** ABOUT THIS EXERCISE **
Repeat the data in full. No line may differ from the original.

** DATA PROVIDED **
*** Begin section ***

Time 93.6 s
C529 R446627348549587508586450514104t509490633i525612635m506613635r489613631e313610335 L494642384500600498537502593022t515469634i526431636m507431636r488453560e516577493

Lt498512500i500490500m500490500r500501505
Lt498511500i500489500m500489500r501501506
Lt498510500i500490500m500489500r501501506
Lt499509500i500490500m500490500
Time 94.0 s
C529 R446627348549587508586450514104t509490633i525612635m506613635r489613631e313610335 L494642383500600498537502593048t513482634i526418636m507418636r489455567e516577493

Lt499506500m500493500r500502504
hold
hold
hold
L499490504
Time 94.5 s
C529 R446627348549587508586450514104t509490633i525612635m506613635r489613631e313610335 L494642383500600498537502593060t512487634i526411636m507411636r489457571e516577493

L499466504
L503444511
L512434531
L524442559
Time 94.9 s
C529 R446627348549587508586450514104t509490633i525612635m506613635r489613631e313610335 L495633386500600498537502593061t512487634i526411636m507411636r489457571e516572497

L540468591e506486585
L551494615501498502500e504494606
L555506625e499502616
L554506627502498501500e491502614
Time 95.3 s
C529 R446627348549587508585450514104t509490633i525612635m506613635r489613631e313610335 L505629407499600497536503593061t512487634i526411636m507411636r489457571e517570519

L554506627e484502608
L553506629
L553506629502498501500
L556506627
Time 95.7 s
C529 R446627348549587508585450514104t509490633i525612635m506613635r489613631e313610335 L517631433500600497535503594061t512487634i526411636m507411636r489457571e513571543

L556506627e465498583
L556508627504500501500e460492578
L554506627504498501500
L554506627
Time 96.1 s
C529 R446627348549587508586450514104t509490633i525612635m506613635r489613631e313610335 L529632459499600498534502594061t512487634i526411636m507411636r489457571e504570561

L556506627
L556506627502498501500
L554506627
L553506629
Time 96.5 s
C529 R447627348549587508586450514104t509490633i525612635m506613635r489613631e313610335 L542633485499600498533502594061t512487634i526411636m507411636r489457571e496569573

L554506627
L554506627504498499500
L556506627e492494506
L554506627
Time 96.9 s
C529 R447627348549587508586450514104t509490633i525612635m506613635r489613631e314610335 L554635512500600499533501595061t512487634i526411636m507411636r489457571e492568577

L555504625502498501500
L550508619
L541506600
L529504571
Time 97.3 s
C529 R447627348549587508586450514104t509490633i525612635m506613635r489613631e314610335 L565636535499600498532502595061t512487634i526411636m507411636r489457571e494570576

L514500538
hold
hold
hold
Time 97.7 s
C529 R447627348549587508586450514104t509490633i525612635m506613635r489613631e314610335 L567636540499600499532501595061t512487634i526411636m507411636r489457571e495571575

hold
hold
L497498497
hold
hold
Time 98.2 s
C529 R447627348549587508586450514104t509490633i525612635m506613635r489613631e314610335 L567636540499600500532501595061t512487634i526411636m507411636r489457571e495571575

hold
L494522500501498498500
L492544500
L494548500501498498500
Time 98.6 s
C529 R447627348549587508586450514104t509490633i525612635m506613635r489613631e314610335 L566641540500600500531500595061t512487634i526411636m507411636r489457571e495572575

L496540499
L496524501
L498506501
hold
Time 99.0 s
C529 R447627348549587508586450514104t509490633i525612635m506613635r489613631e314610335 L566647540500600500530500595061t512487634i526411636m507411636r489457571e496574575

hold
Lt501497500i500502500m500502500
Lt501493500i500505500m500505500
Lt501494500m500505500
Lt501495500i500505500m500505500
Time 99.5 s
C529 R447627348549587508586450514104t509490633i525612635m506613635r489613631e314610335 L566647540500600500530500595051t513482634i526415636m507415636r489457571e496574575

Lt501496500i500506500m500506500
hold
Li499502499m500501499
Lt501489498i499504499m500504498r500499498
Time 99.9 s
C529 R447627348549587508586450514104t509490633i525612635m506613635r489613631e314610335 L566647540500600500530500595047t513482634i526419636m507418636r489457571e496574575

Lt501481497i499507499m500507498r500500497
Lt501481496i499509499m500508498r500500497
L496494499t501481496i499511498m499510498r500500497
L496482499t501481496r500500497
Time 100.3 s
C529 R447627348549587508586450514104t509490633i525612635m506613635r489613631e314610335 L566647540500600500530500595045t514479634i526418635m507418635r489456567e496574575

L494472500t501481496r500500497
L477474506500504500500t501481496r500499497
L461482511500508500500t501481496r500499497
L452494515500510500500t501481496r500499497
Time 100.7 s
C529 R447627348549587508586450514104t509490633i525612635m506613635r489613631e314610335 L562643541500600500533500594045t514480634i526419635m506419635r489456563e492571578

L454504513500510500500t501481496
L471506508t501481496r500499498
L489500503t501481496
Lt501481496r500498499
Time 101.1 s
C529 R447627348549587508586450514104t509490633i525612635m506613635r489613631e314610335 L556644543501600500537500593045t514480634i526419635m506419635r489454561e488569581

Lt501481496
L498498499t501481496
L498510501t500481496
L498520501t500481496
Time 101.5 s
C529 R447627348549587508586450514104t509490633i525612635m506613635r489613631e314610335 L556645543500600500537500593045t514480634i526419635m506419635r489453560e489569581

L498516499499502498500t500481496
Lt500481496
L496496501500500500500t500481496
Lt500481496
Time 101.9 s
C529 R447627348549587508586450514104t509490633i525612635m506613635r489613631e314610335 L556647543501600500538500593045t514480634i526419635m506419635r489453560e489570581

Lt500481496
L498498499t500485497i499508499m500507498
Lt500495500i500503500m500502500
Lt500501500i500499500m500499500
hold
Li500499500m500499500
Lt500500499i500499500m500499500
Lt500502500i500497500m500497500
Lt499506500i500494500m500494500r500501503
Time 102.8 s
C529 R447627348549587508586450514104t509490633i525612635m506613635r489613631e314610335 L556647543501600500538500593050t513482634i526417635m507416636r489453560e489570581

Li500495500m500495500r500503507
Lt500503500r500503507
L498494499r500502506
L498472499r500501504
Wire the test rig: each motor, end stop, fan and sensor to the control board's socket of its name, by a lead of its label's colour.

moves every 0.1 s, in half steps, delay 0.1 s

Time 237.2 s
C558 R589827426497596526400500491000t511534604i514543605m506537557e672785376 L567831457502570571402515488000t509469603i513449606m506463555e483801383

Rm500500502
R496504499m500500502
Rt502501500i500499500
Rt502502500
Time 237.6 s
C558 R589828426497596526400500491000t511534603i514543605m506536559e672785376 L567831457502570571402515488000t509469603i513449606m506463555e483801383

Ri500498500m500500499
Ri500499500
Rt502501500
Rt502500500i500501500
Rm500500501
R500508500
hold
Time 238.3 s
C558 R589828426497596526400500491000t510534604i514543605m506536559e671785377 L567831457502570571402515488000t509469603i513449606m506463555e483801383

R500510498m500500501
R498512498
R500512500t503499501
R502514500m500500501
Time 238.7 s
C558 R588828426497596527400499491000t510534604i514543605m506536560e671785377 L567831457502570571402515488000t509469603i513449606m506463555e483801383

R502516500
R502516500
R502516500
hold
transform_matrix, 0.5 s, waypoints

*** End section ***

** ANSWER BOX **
Time 93.6 s
C529 R446627348549587508586450514104t509490633i525612635m506613635r489613631e313610335 L494642384500600498537502593022t515469634i526431636m507431636r488453560e516577493

Lt498512500i500490500m500490500r500501505
Lt498511500i500489500m500489500r501501506
Lt498510500i500490500m500489500r501501506
Lt499509500i500490500m500490500
Time 94.0 s
C529 R446627348549587508586450514104t509490633i525612635m506613635r489613631e313610335 L494642383500600498537502593048t513482634i526418636m507418636r489455567e516577493

Lt499506500m500493500r500502504
hold
hold
hold
L499490504
Time 94.5 s
C529 R446627348549587508586450514104t509490633i525612635m506613635r489613631e313610335 L494642383500600498537502593060t512487634i526411636m507411636r489457571e516577493

L499466504
L503444511
L512434531
L524442559
Time 94.9 s
C529 R446627348549587508586450514104t509490633i525612635m506613635r489613631e313610335 L495633386500600498537502593061t512487634i526411636m507411636r489457571e516572497

L540468591e506486585
L551494615501498502500e504494606
L555506625e499502616
L554506627502498501500e491502614
Time 95.3 s
C529 R446627348549587508585450514104t509490633i525612635m506613635r489613631e313610335 L505629407499600497536503593061t512487634i526411636m507411636r489457571e517570519

L554506627e484502608
L553506629
L553506629502498501500
L556506627
Time 95.7 s
C529 R446627348549587508585450514104t509490633i525612635m506613635r489613631e313610335 L517631433500600497535503594061t512487634i526411636m507411636r489457571e513571543

L556506627e465498583
L556508627504500501500e460492578
L554506627504498501500
L554506627
Time 96.1 s
C529 R446627348549587508586450514104t509490633i525612635m506613635r489613631e313610335 L529632459499600498534502594061t512487634i526411636m507411636r489457571e504570561

L556506627
L556506627502498501500
L554506627
L553506629
Time 96.5 s
C529 R447627348549587508586450514104t509490633i525612635m506613635r489613631e313610335 L542633485499600498533502594061t512487634i526411636m507411636r489457571e496569573

L554506627
L554506627504498499500
L556506627e492494506
L554506627
Time 96.9 s
C529 R447627348549587508586450514104t509490633i525612635m506613635r489613631e314610335 L554635512500600499533501595061t512487634i526411636m507411636r489457571e492568577

L555504625502498501500
L550508619
L541506600
L529504571
Time 97.3 s
C529 R447627348549587508586450514104t509490633i525612635m506613635r489613631e314610335 L565636535499600498532502595061t512487634i526411636m507411636r489457571e494570576

L514500538
hold
hold
hold
Time 97.7 s
C529 R447627348549587508586450514104t509490633i525612635m506613635r489613631e314610335 L567636540499600499532501595061t512487634i526411636m507411636r489457571e495571575

hold
hold
L497498497
hold
hold
Time 98.2 s
C529 R447627348549587508586450514104t509490633i525612635m506613635r489613631e314610335 L567636540499600500532501595061t512487634i526411636m507411636r489457571e495571575

hold
L494522500501498498500
L492544500
L494548500501498498500
Time 98.6 s
C529 R447627348549587508586450514104t509490633i525612635m506613635r489613631e314610335 L566641540500600500531500595061t512487634i526411636m507411636r489457571e495572575

L496540499
L496524501
L498506501
hold
Time 99.0 s
C529 R447627348549587508586450514104t509490633i525612635m506613635r489613631e314610335 L566647540500600500530500595061t512487634i526411636m507411636r489457571e496574575

hold
Lt501497500i500502500m500502500
Lt501493500i500505500m500505500
Lt501494500m500505500
Lt501495500i500505500m500505500
Time 99.5 s
C529 R447627348549587508586450514104t509490633i525612635m506613635r489613631e314610335 L566647540500600500530500595051t513482634i526415636m507415636r489457571e496574575

Lt501496500i500506500m500506500
hold
Li499502499m500501499
Lt501489498i499504499m500504498r500499498
Time 99.9 s
C529 R447627348549587508586450514104t509490633i525612635m506613635r489613631e314610335 L566647540500600500530500595047t513482634i526419636m507418636r489457571e496574575

Lt501481497i499507499m500507498r500500497
Lt501481496i499509499m500508498r500500497
L496494499t501481496i499511498m499510498r500500497
L496482499t501481496r500500497
Time 100.3 s
C529 R447627348549587508586450514104t509490633i525612635m506613635r489613631e314610335 L566647540500600500530500595045t514479634i526418635m507418635r489456567e496574575

L494472500t501481496r500500497
L477474506500504500500t501481496r500499497
L461482511500508500500t501481496r500499497
L452494515500510500500t501481496r500499497
Time 100.7 s
C529 R447627348549587508586450514104t509490633i525612635m506613635r489613631e314610335 L562643541500600500533500594045t514480634i526419635m506419635r489456563e492571578

L454504513500510500500t501481496
L471506508t501481496r500499498
L489500503t501481496
Lt501481496r500498499
Time 101.1 s
C529 R447627348549587508586450514104t509490633i525612635m506613635r489613631e314610335 L556644543501600500537500593045t514480634i526419635m506419635r489454561e488569581

Lt501481496
L498498499t501481496
L498510501t500481496
L498520501t500481496
Time 101.5 s
C529 R447627348549587508586450514104t509490633i525612635m506613635r489613631e314610335 L556645543500600500537500593045t514480634i526419635m506419635r489453560e489569581

L498516499499502498500t500481496
Lt500481496
L496496501500500500500t500481496
Lt500481496
Time 101.9 s
C529 R447627348549587508586450514104t509490633i525612635m506613635r489613631e314610335 L556647543501600500538500593045t514480634i526419635m506419635r489453560e489570581

Lt500481496
L498498499t500485497i499508499m500507498
Lt500495500i500503500m500502500
Lt500501500i500499500m500499500
hold
Li500499500m500499500
Lt500500499i500499500m500499500
Lt500502500i500497500m500497500
Lt499506500i500494500m500494500r500501503
Time 102.8 s
C529 R447627348549587508586450514104t509490633i525612635m506613635r489613631e314610335 L556647543501600500538500593050t513482634i526417635m507416636r489453560e489570581

Li500495500m500495500r500503507
Lt500503500r500503507
L498494499r500502506
L498472499r500501504
Wire the test rig: each motor, end stop, fan and sensor to the control board's socket of its name, by a lead of its label's colour.

moves every 0.1 s, in half steps, delay 0.1 s

Time 237.2 s
C558 R589827426497596526400500491000t511534604i514543605m506537557e672785376 L567831457502570571402515488000t509469603i513449606m506463555e483801383

Rm500500502
R496504499m500500502
Rt502501500i500499500
Rt502502500
Time 237.6 s
C558 R589828426497596526400500491000t511534603i514543605m506536559e672785376 L567831457502570571402515488000t509469603i513449606m506463555e483801383

Ri500498500m500500499
Ri500499500
Rt502501500
Rt502500500i500501500
Rm500500501
R500508500
hold
Time 238.3 s
C558 R589828426497596526400500491000t510534604i514543605m506536559e671785377 L567831457502570571402515488000t509469603i513449606m506463555e483801383

R500510498m500500501
R498512498
R500512500t503499501
R502514500m500500501
Time 238.7 s
C558 R588828426497596527400499491000t510534604i514543605m506536560e671785377 L567831457502570571402515488000t509469603i513449606m506463555e483801383

R502516500
R502516500
R502516500
hold
transform_matrix, 0.5 s, waypoints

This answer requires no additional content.